Médicas de diferentes gerações, que realizaram residência médica no Instituto de Assistência Médica ao Servidor Público Estadual (Iamspe) de São Paulo, com 46 anos de diferença, compartilham suas experiências na área. Rina Dalva Giorgi, de 73 anos, concluiu o curso de reumatologia em 1979, e Isadora Borba, de 24 anos, começou os estudos de otorrinolaringologia em 2025. As principais diferenças entre as vivências são a aceitação e o apoio à maternidade e, um ponto comum é a cobrança de preferência à família. Confira os relatos das médicas abaixo.
Rina Dalva Giorgi fez a carreira no Iamspe e atualmente é diretora do Serviço de Reumatologia do Instituto. Cursou a residência médica quando prevalecia a concepção de que a mulher deveria se dedicar exclusivamente à família e à maternidade, sem independência financeira.
“A minha geração veio com a ideia de fazer uma mudança social e romper com as diretrizes da época. Foi preciso, por muitas vezes, deixar os filhos e a família de lado. Era melhor dizer que o pneu furou ao invés de explicar um atraso devido à febre de um filho. Poderia ser visto como fraqueza ou falta de compromisso com o trabalho”, comenta a reumatologista.

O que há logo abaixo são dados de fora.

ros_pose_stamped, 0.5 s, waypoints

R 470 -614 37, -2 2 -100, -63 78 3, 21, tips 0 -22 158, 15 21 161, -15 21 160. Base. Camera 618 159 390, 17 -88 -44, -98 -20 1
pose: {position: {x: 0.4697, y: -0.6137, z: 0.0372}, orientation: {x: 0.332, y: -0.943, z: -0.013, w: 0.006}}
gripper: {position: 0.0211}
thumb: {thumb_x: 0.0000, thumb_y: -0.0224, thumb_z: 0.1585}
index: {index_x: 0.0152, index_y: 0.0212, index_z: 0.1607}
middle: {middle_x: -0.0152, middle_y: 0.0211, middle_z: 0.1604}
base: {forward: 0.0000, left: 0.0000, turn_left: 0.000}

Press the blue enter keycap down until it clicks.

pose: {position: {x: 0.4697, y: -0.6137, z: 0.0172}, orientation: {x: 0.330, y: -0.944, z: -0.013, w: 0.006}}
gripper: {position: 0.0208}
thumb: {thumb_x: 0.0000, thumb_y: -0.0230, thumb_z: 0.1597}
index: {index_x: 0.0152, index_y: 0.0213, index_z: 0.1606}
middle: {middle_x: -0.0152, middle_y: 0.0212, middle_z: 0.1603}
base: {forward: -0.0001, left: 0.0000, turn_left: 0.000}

Além da profissão, o desempenho do papel social de irmã, amiga, namorada e esposa também influencia no sentimento de cobrança sobre as mulheres. A residente de otorrinolaringologia Isadora complementa a fala da especialista, dizendo que ainda existe na sociedade a exigência sobre as mulheres de uma postura disponível, prestativa e acolhedora, independentemente dos compromissos profissionais.
“A Medicina exige muito tempo, dedicação e abdicação. São pelo menos cinco anos para concluir a graduação, sem contar a especialização. Por isso, é uma pergunta comum entre as médicas: ‘Eu vou dar conta de tudo?’. Também existe a questão biológica, uma angústia principalmente para aquelas que desejam ser mães”, acrescenta a residente.

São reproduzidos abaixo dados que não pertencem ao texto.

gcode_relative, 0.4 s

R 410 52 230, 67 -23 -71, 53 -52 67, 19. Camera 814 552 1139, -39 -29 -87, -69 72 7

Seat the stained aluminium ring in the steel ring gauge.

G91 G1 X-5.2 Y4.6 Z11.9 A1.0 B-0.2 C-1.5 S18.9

A presença da mulher na Medicina tem aumentado cada vez mais. No Iamspe, as médicas são a maioria pela terceira vez consecutiva entre os candidatos à residência médica da Instituição. Nos processos seletivos realizados em 2024, 2025 e 2026, elas foram 59%, 60% e 61% do total de inscritos.
As mudanças sociais e a presença de mais médicas nos hospitais e nas posições de liderança inspiram outras mulheres a ingressar na profissão. “Eu tive a oportunidade de ser colega de classe de três moças que se tornaram mães durante a graduação. Foi algo planejado, mas, ainda sim, exigiu muito esforço delas para conciliar os estudos com a maternidade. Foi inspirador”, vibra Isadora.
A fala da residente é complementada pela da diretora do Serviço de Reumatologia, que incentiva outras médicas a se planejar e se dedicar à infância e à adolescência dos filhos. “Na minha época, era necessário ser obstinada e realizar um esforço adicional para superar o estigma do suposto impacto do casamento e dos filhos na vida profissional da mulher. Hoje, as coisas mudaram, essa nova geração tem mais liberdade e consciência da importância do equilíbrio entre a vida profissional e a pessoal”, comemora.